With the two attackers linking up between the lines, it gave more options for Charlton to play through centrally and feed their front line. However, due to fewer amounts of defensive cover, it slightly inhibited Purrington and Dijksteel from advancing as frequently as they had done, meaning that Lee Bowyer’s men looked to now create more centrally as opposed to out wide.
Unable to hit Wyke
A large part of Sunderland’s attacking armoury is the aerial capabilities of Charlie Wyke, looking for knock-downs off the head of the striker in order to provide for their deeper attacking midfielders to run onto and play off.
Yet with the initial three central defenders for Charlton, they swamped the powerful forward in order to prevent not just his ability, but Sunderland’s ability to run onto Wyke’s contribution also.

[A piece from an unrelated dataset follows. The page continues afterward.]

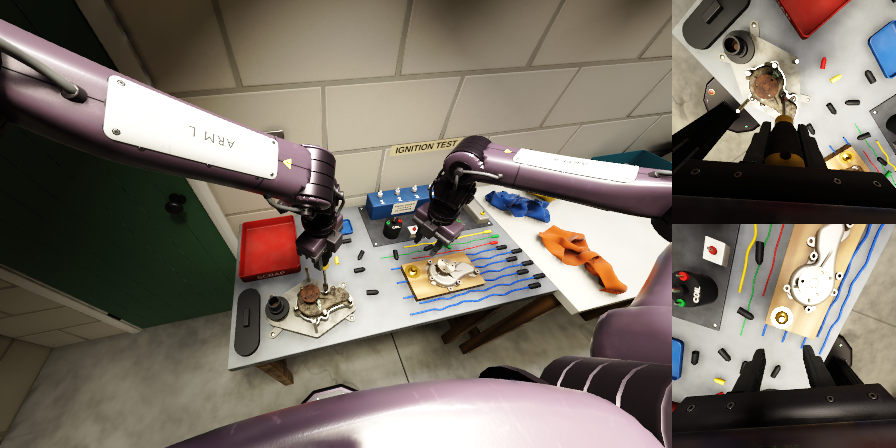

The Charlton midfield would retreat to surround Wyke, getting in close proximity in order to increase their chances of getting straight onto the second balls.
Sunderland were unable to provide adequate support for the 26-year old, and their inability to fully maximise his attributes stifled much of their attacking play.

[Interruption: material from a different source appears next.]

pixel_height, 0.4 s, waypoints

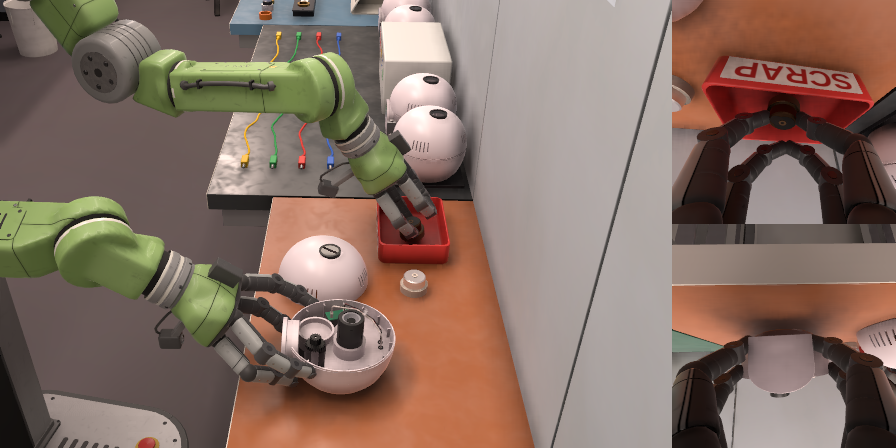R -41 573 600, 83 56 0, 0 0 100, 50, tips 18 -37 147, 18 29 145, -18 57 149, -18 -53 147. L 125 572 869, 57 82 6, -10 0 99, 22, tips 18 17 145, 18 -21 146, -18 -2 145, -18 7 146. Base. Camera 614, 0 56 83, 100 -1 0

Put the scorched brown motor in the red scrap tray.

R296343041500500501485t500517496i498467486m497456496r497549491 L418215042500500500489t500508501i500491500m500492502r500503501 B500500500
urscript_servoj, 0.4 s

As with Charlton – and also so many modern-day teams – Sunderland’s full-backs play a huge part in their attacking setup.
Here, Jack Ross’ outfit would look to use their full-backs in order to provide support and assistance out wide in attack.
Sunderland would often look to bring one of their wide midfielders or full-backs inside whilst pushing the other outside to give balance in a variety of passing lines, as can be seen in the following examples.
When the full-back would be positioned on the touchline the midfielder would move inside and vice versa, always ensuring that there was an option out wide in order to stretch the Charlton defence.
The below images indicate firstly O’Nien offering width with Morgan inside, before Oviedo coming inside when supported by width from Honeyman.
Pressing in midfield
Furthermore, Sunderland also looked to harass the Charlton midfield when in possession in order to win back the ball and be ruthless in transition.
Whenever an Addicks midfielder received the ball in-or-around the halfway line the Black Cats would relentlessly hound the recipient in order to maximise their chances of winning the ball back, as can be seen below.
Sunderland utilised such a tactic in order to fully capitalise on their men in advance of the ball upon turnover, with the wide attacking midfielders always ready to react to produce a swift counter attack when winning the ball back.
Charlton gained promotion through taking advantage of key moments in a tight contest. Neither side truly dominated the other, however ultimately the Addicks’ ability to carve out two genuine chances were the difference between going up and staying down.